What is that? she wondered. It doesn’t really sound like speech.
The eyes swung her way, and she tried to freeze even her thoughts.
“It’s Mhabrogast,” the deadly velvet voice said. “According to legend, it’s the language spoken in Hell. The native tongue of demons. Adrian really has been keeping you in the dark, eh?”
Ellen whimpered. Adrienne smiled with a catlike turn of the lips.
I didn’t ask! Ellen cried silently. I just thought it. Can she read my mind? Oh, God, can’t I even think?
Adrienne sighed and relaxed her stance.
“There, that will do it. Read your mind? Emotions, intentions, sensations, oui, easily. But for verbal thoughts, well, telepathy’s a quantum entanglement process and it takes time.”
“Quantum entanglement?” she said, bewildered.
“Do I look like a physicist? Damp towel, dry towel, my new clothes. Quickly! Soon this won’t be a good place anymore, however happy the memories of it we share.”
She obeyed. Adrienne’s eyes remained abstracted, with none of the cat-playful malice of the past day. Somehow that was just as terrifying.
“Now, pick up the bags and walk precisely behind me until we’re out on the road.”
They went out into the cold of early evening. The moon was a thin-pared tilted sickle and Venus was bright in the east, but the dying sun still washed most of the stars out from the dark-blue arch of heaven. Ellen let the suitcases thump to the ground and hugged her fringed wrap around her shoulders, conscious of things not seen out of the corners of her eyes.
A faint gleam of light showed through the window that had been her home. Adrienne put her hands on her hips and grinned; her eyes seemed to follow patterns in the air above the two-story building.
“Damn, but I am good!” she said, the mad cheerfulness back in her voice. “Now, let’s go before my brother shows up.”
“He’ll rescue me,” Ellen said, then whimpered as she heard the words.
“He’ll certainly try,” Adrienne agreed. “It’s not that I don’t love you for yourself, chérie, but you make the most wonderful bait. How are you feeling?”
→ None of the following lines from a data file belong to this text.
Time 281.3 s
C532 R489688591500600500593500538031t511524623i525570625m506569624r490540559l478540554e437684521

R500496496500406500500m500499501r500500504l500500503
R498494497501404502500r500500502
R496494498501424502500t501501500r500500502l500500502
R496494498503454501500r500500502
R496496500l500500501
“Weak. Shaky. Sore all over. I don’t think I can drive now. I’m sorry, but I couldn’t. I’m afraid I’d wreck the car.”
“Well, then,” Adrienne said, putting an arm around her waist and helping her to the Prius. “Let’s get you something to eat.”
She sat curled shrimp-fashion, hugging herself in the passenger seat. The sun was declining in the implausible crimson-green-blue-gold glory that Santa Fe alone seemed to have. As Adrienne drove towards the bridge over the river she began to sing softly:
“Elizabeth Bathory
Draining her girls in the night so no one will hear
No one comes near
Look at her bathing, splashing her toes
In the night when there's nobody there
What does she care?
All the bloodless bodies
Where do they all come from?
All the bloodless bodies
Where do they all belong?”
As they passed the streetlights came on and died above them, each with a slight discernable pop.